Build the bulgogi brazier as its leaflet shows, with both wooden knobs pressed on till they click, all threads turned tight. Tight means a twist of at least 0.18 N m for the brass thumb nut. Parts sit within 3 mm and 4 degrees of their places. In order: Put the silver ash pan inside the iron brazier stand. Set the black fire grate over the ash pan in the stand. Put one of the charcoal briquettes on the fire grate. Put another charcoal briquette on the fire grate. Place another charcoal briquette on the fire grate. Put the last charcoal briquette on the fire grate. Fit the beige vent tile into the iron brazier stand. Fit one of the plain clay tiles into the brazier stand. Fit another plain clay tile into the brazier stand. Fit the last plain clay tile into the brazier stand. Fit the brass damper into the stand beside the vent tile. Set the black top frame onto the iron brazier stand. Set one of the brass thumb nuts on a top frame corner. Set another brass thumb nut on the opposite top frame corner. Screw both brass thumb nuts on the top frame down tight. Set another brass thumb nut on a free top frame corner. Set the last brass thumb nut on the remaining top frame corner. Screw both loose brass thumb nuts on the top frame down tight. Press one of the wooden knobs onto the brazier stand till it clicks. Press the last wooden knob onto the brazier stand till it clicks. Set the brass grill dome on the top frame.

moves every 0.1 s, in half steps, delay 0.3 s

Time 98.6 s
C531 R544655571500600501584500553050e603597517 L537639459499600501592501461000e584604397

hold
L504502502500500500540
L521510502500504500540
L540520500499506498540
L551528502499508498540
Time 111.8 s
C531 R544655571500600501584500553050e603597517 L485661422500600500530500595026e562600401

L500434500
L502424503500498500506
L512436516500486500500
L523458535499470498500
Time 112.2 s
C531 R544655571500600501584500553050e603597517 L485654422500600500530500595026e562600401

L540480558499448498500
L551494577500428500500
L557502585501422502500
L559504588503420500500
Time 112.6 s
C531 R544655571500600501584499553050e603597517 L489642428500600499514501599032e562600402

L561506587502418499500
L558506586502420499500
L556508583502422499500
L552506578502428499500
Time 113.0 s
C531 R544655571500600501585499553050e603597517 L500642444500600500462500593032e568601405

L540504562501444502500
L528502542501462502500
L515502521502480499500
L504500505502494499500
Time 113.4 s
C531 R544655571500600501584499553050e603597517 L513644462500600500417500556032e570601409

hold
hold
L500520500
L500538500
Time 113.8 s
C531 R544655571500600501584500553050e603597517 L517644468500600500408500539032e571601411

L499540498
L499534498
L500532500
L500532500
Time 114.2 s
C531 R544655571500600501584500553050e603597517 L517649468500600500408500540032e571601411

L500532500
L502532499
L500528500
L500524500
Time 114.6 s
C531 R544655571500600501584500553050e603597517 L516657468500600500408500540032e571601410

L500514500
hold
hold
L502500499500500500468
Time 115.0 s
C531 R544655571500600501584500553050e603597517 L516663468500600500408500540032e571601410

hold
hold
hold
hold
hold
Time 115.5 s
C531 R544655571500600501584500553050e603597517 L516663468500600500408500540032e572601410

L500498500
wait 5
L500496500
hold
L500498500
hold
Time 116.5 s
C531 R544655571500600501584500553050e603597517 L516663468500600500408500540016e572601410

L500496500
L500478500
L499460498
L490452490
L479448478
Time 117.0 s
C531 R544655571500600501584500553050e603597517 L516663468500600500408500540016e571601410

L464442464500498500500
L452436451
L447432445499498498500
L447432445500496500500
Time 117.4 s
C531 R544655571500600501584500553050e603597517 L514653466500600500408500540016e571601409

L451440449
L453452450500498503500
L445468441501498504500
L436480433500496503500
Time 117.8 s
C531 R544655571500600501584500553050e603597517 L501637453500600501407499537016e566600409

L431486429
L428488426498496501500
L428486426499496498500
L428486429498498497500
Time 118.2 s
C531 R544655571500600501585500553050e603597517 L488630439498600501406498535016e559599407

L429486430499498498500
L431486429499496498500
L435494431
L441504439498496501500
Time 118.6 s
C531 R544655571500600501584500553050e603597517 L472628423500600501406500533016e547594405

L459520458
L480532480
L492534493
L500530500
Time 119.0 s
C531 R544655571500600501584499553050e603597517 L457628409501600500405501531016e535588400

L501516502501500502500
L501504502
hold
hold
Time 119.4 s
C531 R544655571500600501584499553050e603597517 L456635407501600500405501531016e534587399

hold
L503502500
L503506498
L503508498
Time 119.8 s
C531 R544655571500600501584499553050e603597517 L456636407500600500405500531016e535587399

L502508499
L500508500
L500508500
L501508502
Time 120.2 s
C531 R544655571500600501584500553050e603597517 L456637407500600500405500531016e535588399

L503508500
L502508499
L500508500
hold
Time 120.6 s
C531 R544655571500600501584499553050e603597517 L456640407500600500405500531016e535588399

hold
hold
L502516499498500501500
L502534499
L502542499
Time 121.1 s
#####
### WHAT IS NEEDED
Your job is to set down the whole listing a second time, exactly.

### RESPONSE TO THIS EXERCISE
Build the bulgogi brazier as its leaflet shows, with both wooden knobs pressed on till they click, all threads turned tight. Tight means a twist of at least 0.18 N m for the brass thumb nut. Parts sit within 3 mm and 4 degrees of their places. In order: Put the silver ash pan inside the iron brazier stand. Set the black fire grate over the ash pan in the stand. Put one of the charcoal briquettes on the fire grate. Put another charcoal briquette on the fire grate. Place another charcoal briquette on the fire grate. Put the last charcoal briquette on the fire grate. Fit the beige vent tile into the iron brazier stand. Fit one of the plain clay tiles into the brazier stand. Fit another plain clay tile into the brazier stand. Fit the last plain clay tile into the brazier stand. Fit the brass damper into the stand beside the vent tile. Set the black top frame onto the iron brazier stand. Set one of the brass thumb nuts on a top frame corner. Set another brass thumb nut on the opposite top frame corner. Screw both brass thumb nuts on the top frame down tight. Set another brass thumb nut on a free top frame corner. Set the last brass thumb nut on the remaining top frame corner. Screw both loose brass thumb nuts on the top frame down tight. Press one of the wooden knobs onto the brazier stand till it clicks. Press the last wooden knob onto the brazier stand till it clicks. Set the brass grill dome on the top frame.

moves every 0.1 s, in half steps, delay 0.3 s

Time 98.6 s
C531 R544655571500600501584500553050e603597517 L537639459499600501592501461000e584604397

hold
L504502502500500500540
L521510502500504500540
L540520500499506498540
L551528502499508498540
Time 111.8 s
C531 R544655571500600501584500553050e603597517 L485661422500600500530500595026e562600401

L500434500
L502424503500498500506
L512436516500486500500
L523458535499470498500
Time 112.2 s
C531 R544655571500600501584500553050e603597517 L485654422500600500530500595026e562600401

L540480558499448498500
L551494577500428500500
L557502585501422502500
L559504588503420500500
Time 112.6 s
C531 R544655571500600501584499553050e603597517 L489642428500600499514501599032e562600402

L561506587502418499500
L558506586502420499500
L556508583502422499500
L552506578502428499500
Time 113.0 s
C531 R544655571500600501585499553050e603597517 L500642444500600500462500593032e568601405

L540504562501444502500
L528502542501462502500
L515502521502480499500
L504500505502494499500
Time 113.4 s
C531 R544655571500600501584499553050e603597517 L513644462500600500417500556032e570601409

hold
hold
L500520500
L500538500
Time 113.8 s
C531 R544655571500600501584500553050e603597517 L517644468500600500408500539032e571601411

L499540498
L499534498
L500532500
L500532500
Time 114.2 s
C531 R544655571500600501584500553050e603597517 L517649468500600500408500540032e571601411

L500532500
L502532499
L500528500
L500524500
Time 114.6 s
C531 R544655571500600501584500553050e603597517 L516657468500600500408500540032e571601410

L500514500
hold
hold
L502500499500500500468
Time 115.0 s
C531 R544655571500600501584500553050e603597517 L516663468500600500408500540032e571601410

hold
hold
hold
hold
hold
Time 115.5 s
C531 R544655571500600501584500553050e603597517 L516663468500600500408500540032e572601410

L500498500
wait 5
L500496500
hold
L500498500
hold
Time 116.5 s
C531 R544655571500600501584500553050e603597517 L516663468500600500408500540016e572601410

L500496500
L500478500
L499460498
L490452490
L479448478
Time 117.0 s
C531 R544655571500600501584500553050e603597517 L516663468500600500408500540016e571601410

L464442464500498500500
L452436451
L447432445499498498500
L447432445500496500500
Time 117.4 s
C531 R544655571500600501584500553050e603597517 L514653466500600500408500540016e571601409

L451440449
L453452450500498503500
L445468441501498504500
L436480433500496503500
Time 117.8 s
C531 R544655571500600501584500553050e603597517 L501637453500600501407499537016e566600409

L431486429
L428488426498496501500
L428486426499496498500
L428486429498498497500
Time 118.2 s
C531 R544655571500600501585500553050e603597517 L488630439498600501406498535016e559599407

L429486430499498498500
L431486429499496498500
L435494431
L441504439498496501500
Time 118.6 s
C531 R544655571500600501584500553050e603597517 L472628423500600501406500533016e547594405

L459520458
L480532480
L492534493
L500530500
Time 119.0 s
C531 R544655571500600501584499553050e603597517 L457628409501600500405501531016e535588400

L501516502501500502500
L501504502
hold
hold
Time 119.4 s
C531 R544655571500600501584499553050e603597517 L456635407501600500405501531016e534587399

hold
L503502500
L503506498
L503508498
Time 119.8 s
C531 R544655571500600501584499553050e603597517 L456636407500600500405500531016e535587399

L502508499
L500508500
L500508500
L501508502
Time 120.2 s
C531 R544655571500600501584500553050e603597517 L456637407500600500405500531016e535588399

L503508500
L502508499
L500508500
hold
Time 120.6 s
C531 R544655571500600501584499553050e603597517 L456640407500600500405500531016e535588399

hold
hold
L502516499498500501500
L502534499
L502542499
Time 121.1 s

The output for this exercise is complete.